I believe a modern comparison to other nations is even more helpful in showing just how exaggerated are the complaints about judicial criticism in this country. For example, a judge in Chile was recently dismissed after refusing to dismiss a case against military officers implicated in a kidnapping. In another case, a Chilean judge was suspended at half salary for publicizing torture practices of the state police. Scores of Colombian judges have been murdered for attempting to enforce the law. If anyone extradites somebody, that's a death sentence. They offer them a choice, death or taking a bribe, but you don't order an extradition from Colombia. They've murdered many judges there. This lack of judicial independence is not limited to Latin America. In Russia, dismal pay and poor security have so undermined judicial independence and competence that some western companies settle disputes through arbitration outside of Russia to avoid Russian judges. Amazingly, Russian judges are paid so poorly that as of this July, one-third of the judgeships in Moscow are vacant for lack of applicants. And security is so bad that last year, one Russian judge was murdered in the courthouse after she fined a street vendor $7. Obviously, such poor compensation and security protection invite corruption and intimidation, which greatly erode judicial independence.

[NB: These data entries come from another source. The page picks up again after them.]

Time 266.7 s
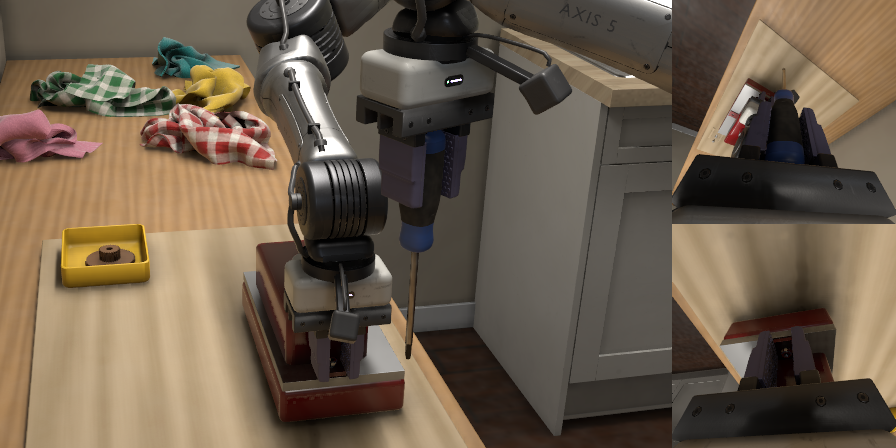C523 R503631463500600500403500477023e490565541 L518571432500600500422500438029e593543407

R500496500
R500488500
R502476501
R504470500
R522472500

These are examples of real threats to judicial independence. Thankfully, it is different here in America. Federal judges in America serve for life, with undiminished pay, in some of the most prestigious and respected positions in our society. I believe that President Clinton and other liberals who complain about threats to judicial independence should consider how judges were criticized in the past and how they are treated compared to judges in other countries. If they do so, I believe they will see that judicial independence is not threatened by congressional regulation or harsh criticism. Finally, I hope that the federal judiciary will realize that it holds the key to its independence. When judges obey the Constitution and respect the democratic process, they are immune from any lasting criticism, and most importantly, the country is better off. Thank you.

*Jefferson Sessions is a United States Senator from Alabama. This lecture was presented to the Federalist Society on October 17, 1997. The text of the lecture has been revised and edited to fit this format.